1917年1月9日,蔡元培向全校1000余名学生提出三项要求:“抱定宗旨、砥砺德行、敬爱师友。”他强调,“大学乃是研究高深学问之地,来此求学,必先知大学之性质”“须抱定宗旨,为求学而来。入法科者,非为做官;入商科者,非为致富。宗旨既定,自趋正轨。”他要求学生抓紧学习,务必具有真才实学:“诸君肄业于此,或3年,或4年,时间不为不多,苟能爱惜光阴,孜孜求学,则其造诣,容有底止。”

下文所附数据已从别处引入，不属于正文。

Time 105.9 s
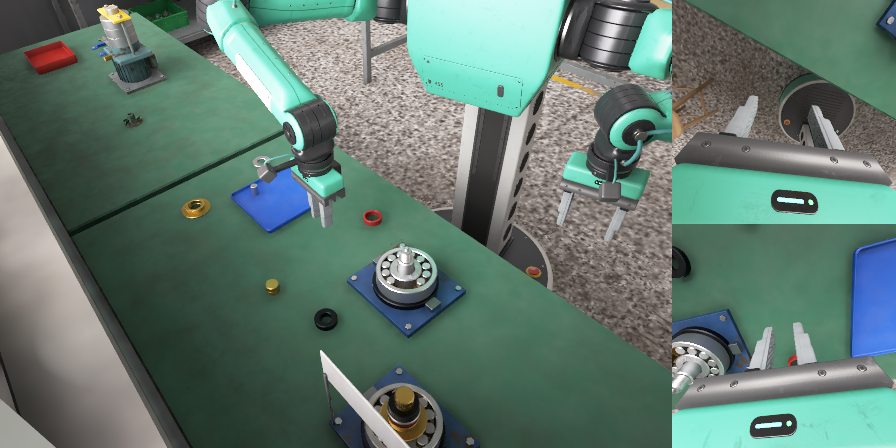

但是能不能抓紧学习,与所报宗旨关极大:“若徒志做官发财”就必不能专心于求学,而此实即目前存在之最大问题:“平时则放荡冶游,考试则熟读讲义,不问学问之有无,惟争分数之多寡;试验既终,书籍束之高阁,毫不过问,敷衍三四年,潦草塞责。文凭到手,即可借此活动于社会,岂非与学术初衷大相背驰乎?光阴虚度,学问毫无,是自误也。”讲到此处,他又将民国以来的时弊横扫一笔:
“辛亥之役,吾人之所以革命,因清廷官吏之腐败。即在今日,吾人对于当轴多不满意,亦以其道德沦丧。今诸君苟不植其基,勤其学,则将来万一因生计所迫,出而任事,担任讲席,则必贻误学生;置身政界,则必贻误国家,是误人也。误己误人,又岂本心所愿乎?故宗旨不可不正大。”
在这里,蔡元培把求学与做官,宗旨不同,后果则大不一样的道理说得泾渭分明,使人耳目一新。他强调要“砥砺德行”,首先提出“方今风俗日偷,道德沦丧,北京社会尤为恶劣,败德毁行之事,触目皆是”为此,他勉励学生“以身作则,力矫颓俗”;并提倡开展正当娱乐,各类社团活动蓬勃开展,皆与学校最高领导的重视、大力提倡推动有关。他要求敬爱师友,相亲相爱,互助互勉,讲究精神文明。蔡元培的就职演说犹如空谷足音,这是他给全校师生发出的第一道改革动员令。
随后,他又发布了一个通告:“以后学生对校长应用公函,不得再用呈文。”原来,学生有事与学校当局接洽,须写呈文,待校长批复之后,公诸告示牌上。革除这一近乎官衙的形式,使学生们又感觉到某种清新气象。
到1月中旬,主编《新青年》杂志、宣扬“德先生”与“赛先生”的陈独秀应蔡元培的邀请来北大出任了文科学长。这一人事安排使敏感的人们真正领悟到新校长整顿大学的决心和魄力。从此北京大学开始了良性巨变。
整饬北京大学的风纪,改变这所最高学府在社会上的腐败形象,是蔡元培出任校长之初即已确立的目标。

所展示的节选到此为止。